I was born in Kilmarnock, which is very close to Glasgow, but became based in Glasgow when I began to work in the arts. Being based in Scotland is the reason I’ve been able to have the career I have had, because Creative Scotland (our national arts funder) has supported the development of work and careers of disabled artists to an extent that no other country I think has so far.  But I think in terms of character and identity, it’s meant that humour has always been important to me, and more specifically quite dry, self-deprecating humour is definitely often present in my work which I think is quite characteristic of Scottish people.

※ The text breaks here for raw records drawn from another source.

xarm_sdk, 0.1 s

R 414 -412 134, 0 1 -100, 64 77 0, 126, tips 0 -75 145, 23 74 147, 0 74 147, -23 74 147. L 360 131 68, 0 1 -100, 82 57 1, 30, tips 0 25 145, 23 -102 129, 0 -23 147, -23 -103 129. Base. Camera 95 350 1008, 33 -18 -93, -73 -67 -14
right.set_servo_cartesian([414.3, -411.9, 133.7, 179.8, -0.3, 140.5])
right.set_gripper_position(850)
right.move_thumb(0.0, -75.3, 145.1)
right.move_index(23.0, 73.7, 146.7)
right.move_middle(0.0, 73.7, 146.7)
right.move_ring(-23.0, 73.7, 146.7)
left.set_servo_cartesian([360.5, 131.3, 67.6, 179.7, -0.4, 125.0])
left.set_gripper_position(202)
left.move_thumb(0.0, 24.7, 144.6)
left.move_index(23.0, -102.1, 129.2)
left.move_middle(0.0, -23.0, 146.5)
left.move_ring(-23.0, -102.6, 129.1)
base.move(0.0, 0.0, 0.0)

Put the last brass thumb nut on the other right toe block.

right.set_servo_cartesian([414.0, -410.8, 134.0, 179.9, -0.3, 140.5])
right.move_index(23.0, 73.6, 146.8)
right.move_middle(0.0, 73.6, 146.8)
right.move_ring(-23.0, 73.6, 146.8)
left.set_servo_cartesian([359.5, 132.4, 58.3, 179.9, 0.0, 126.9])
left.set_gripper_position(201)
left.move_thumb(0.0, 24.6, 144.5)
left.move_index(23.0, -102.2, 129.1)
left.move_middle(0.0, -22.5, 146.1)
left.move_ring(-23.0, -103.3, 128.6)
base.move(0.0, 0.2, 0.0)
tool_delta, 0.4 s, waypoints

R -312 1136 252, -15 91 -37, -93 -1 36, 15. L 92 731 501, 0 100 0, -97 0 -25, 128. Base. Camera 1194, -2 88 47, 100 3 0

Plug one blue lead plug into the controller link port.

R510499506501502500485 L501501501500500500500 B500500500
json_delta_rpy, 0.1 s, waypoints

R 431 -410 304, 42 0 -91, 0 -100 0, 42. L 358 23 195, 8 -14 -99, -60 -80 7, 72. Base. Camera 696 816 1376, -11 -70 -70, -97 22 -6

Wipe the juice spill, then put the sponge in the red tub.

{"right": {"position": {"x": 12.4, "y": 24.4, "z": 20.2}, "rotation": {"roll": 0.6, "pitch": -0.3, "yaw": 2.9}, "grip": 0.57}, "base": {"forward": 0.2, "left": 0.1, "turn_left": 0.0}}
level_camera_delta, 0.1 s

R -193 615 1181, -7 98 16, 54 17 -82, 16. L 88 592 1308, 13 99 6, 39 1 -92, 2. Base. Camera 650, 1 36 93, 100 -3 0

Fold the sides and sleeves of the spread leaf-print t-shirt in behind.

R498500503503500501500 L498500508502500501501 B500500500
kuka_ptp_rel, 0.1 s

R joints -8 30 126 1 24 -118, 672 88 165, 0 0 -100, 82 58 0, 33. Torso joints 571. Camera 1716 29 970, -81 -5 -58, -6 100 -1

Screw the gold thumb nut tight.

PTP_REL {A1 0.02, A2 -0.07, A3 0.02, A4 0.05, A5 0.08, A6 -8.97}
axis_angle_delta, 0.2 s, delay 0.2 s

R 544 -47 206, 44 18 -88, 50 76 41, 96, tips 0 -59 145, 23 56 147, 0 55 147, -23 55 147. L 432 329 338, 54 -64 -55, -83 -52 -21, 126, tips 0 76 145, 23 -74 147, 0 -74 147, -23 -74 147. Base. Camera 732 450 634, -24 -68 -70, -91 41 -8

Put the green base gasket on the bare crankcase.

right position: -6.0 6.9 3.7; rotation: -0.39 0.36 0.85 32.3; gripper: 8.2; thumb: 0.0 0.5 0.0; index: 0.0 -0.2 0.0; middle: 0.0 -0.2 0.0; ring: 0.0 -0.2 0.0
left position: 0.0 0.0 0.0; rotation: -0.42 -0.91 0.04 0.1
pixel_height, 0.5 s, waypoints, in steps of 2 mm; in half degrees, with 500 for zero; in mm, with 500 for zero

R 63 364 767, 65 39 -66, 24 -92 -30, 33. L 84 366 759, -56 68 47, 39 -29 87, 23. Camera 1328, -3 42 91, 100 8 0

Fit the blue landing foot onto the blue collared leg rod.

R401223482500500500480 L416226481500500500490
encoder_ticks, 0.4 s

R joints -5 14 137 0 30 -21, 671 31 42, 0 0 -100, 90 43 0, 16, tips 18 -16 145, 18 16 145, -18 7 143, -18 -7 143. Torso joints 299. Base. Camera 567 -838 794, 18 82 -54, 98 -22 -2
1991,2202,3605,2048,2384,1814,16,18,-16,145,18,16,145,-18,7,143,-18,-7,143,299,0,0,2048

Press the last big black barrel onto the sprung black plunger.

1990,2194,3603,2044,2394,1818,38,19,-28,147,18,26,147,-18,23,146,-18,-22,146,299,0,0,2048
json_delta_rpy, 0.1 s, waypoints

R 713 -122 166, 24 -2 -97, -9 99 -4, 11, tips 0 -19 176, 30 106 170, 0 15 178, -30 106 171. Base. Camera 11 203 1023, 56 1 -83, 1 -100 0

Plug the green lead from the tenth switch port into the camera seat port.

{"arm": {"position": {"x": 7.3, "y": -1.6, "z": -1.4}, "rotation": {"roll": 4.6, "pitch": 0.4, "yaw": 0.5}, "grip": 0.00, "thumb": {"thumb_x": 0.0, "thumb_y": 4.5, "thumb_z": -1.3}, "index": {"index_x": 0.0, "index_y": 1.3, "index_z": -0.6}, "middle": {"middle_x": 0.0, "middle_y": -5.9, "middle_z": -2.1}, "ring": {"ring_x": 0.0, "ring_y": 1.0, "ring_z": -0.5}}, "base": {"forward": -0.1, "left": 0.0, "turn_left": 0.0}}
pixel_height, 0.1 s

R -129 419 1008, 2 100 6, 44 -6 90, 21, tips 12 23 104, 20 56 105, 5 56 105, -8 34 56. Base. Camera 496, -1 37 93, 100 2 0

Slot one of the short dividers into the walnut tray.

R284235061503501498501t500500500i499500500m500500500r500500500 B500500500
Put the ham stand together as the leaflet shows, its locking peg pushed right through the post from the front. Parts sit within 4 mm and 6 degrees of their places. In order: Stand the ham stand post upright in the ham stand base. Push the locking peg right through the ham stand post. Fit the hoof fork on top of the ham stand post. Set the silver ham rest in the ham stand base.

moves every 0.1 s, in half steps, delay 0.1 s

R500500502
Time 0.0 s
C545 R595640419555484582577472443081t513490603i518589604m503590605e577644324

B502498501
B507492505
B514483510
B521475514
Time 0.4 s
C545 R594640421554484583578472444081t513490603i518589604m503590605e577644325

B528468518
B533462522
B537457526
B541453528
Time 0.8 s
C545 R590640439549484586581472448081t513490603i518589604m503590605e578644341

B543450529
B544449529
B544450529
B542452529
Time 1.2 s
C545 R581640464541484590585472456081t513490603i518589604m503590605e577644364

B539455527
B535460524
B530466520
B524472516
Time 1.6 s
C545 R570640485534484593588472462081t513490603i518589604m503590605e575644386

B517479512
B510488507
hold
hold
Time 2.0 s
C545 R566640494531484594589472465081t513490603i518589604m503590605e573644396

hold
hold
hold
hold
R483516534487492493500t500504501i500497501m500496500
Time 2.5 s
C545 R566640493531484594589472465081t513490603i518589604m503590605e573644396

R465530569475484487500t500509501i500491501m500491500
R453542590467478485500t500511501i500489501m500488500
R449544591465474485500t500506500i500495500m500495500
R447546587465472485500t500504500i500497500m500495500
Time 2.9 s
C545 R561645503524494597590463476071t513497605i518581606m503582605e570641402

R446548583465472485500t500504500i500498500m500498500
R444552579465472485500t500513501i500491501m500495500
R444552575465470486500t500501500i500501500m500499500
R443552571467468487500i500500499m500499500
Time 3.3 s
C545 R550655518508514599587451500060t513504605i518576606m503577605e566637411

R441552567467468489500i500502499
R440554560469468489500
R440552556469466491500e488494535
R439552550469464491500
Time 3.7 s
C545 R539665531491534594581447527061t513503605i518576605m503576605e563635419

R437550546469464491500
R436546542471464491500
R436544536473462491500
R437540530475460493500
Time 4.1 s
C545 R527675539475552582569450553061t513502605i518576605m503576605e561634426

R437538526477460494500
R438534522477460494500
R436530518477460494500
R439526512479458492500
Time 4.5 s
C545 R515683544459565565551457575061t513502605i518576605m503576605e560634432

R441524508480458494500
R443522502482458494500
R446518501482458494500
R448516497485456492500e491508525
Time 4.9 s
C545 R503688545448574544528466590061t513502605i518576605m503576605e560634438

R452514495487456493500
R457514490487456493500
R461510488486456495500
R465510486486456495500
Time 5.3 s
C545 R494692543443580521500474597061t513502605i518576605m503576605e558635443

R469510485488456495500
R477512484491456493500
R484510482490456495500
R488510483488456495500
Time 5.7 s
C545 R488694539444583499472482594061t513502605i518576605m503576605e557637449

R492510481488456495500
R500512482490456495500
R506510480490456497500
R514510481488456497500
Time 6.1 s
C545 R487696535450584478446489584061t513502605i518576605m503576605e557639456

I find it an important element of my work in terms of creating connection with an audience and also a means of being able to touch on quite serious topics but not alienate people.

What accessible performances have you got coming up for The Way You Look (at me) Tonight within the UK?  Where will the international tour take you?

We have 2 shows coming up very soon at The Place in London, on the 14th and 15th May.  The Place have been great supporters of my work and I’m really looking forward to performing there again.  We have Audio Description available both nights, with a preshow Touch Tour on 15th May, and on 14th May there will be Sign Language Interpretation by Jeni Draper.

Our current tour this April and May takes us to Leipzig, and Bremen in Germany, to Zurich in Switzerland and to Umeå in Sweden, so a really nice trip.

You are currently developing a new work Thank You Very Much which will premiere at Manchester International Festival this year. Can tell us a bit about your new work and plans for the future? 

My new work is a group piece – really the first time I have brought together a company of performers, and I have specifically invited a group of artists who also self-identify as disabled artists, and individuals who I really appreciate as dancers and wanted to work with.  

The work is based around all of us (myself included as I am also performing) having gone and trained with professional Elvis Presley Tribute Artists (yes really!). I became curious about the idea that perhaps many disabled people – particularly those of us who were disabled children – spent a lot of their life training, particularly through “therapies” such as physiotherapy, speech therapy – in a way trying to be like someone else. Or actually more trying to be like a mythological body or person that none of us could ever become no matter how hard we worked.  And more recently I began to think that perhaps this was a bit like people who work to try to perform like someone else, in particular, some idol, or idealised person.

And I thought there was something interesting in this comparison, but also quite fun to look at. Also to be honest I’ve always been a bit of an Elvis fan and it gave me an opportunity to indulge that a little! There are also things in Elvis’ movement that I find interesting as a choreographer that I felt I related to as a disabled person and so that also is a foundation of the research.